She was waiting for a therapy session with the said doctor. Apparently, it is necessary for young idols to go through it for stable mental health. Nona couldn't agree more taking into account what she was going through herself at present. Nona was familiar with this, her regular visits a few years back were crystal clear in her head.

She leaned back on the chair taking a look around the room. It was very peaceful and pastel vibed with plants around the room. There was a large mirror on one side of the wall and a huge window on another one. Looking towards the mirror Nona noticed her pale skin and dark dead eyes. Standing up she walked towards the mirror and stood in front of it. Staring at her own reflection she mumbled "how could I turn into someone like this"

Unknowing to her there was someone on the other side of the room who touched her image on the mirror crying himself to guilt.

'How could I let you be like this he thought as tears rolled down his cheek.

Dr.Kim entered the room, and Nona hurriedly turned around flashing the older lady a small smile.

"Sit down Nona, make yourself comfortable"

Nona sat back down on the chair she was sitting on and Dr. Kim sat in front of her with a peaceful smile. Nona felt really calm looking at the older lady

"So should we start?" She asked making sure the little girl in front of her was not even slightly uncomfortable.

Nona nodded her head calming down her jitters. Her hands were shaking so she held them tight together to stop them from shaking. It didn't go unnoticed by the doctor.

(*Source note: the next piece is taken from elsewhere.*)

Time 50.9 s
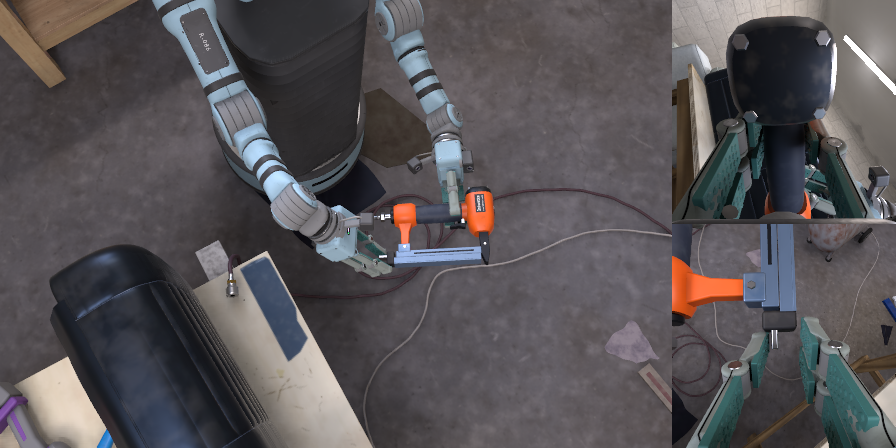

"You don't have to be scared at all honey. I'm here to help you, the way you want. You can tell me anything and everything. I know there are a lot of things going around in your head and a lot of things that you have kept locked up in that heart of yours " she calmly spoke

"You wanted someone who could listen to you right, so I'm here. Open up your heart to me, with no hesitation. Think of me as your close person. Who is the first person that comes to your mind with whom you can share everything about yourself?" She questioned the young girl.

"Mom" Nona replied in a tiny voice.

"Lovely, then did you talk to your mom about what's going on?" Kim asked unknowingly.

"She's no more," Nona said in a soft voice that almost sounded like a whisper but the lady in front of her caught it.

"I'm so sorry honey" Dr. Kim stood up embracing the girl in a warm hug. She could feel the pain of the young girl. Feeling her motherly instincts towards the girl she patted her head to soothe her pain.

"I cannot really replace your mom but today let me be at her place just think of me as your mom and let me help you," she said sitting back down on her chair after giving Nona a glass of water. Nona nodded her head as she really wanted to get these toxic thoughts out of her chest.

"Okay then we'll start alright," Dr.Kim said "so first you have to answer some of my questions honestly okay"

Nona hesitated thinking what if it goes wrong and she starts hating her too, dr. Kim saw that said "trust me, honey, I'm here to help. Nothing you say today here will change my opinion about you. I know that you are a very kind-hearted soul with a beautiful heart who's just going through a time like any other person. So just be open"

Nona nodded her head after a few seconds. Dr.Kim gives her an encouraging smile.

"Good," she said "so what do you feel like these days honey? Happy, sad, bored, not interested in anything, like how will you describe your current way of feeling about your life?"

Nona waited for a little before replying in all honesty "I feel empty. As if I don't have anything to look up to the next day I wake up. I don't feel anything, I just feel empty"

"For how long have you been feeling like this? Did you try talking bout it to anyone?"

"It's been a while I guess, I don't even remember. It feels forever honestly. Every day I wake up and just feel like not leaving my bed because I know nothing good is going to happen. I have not talked bout this with anyone. I don't really have many people to whom I can openly speak about this"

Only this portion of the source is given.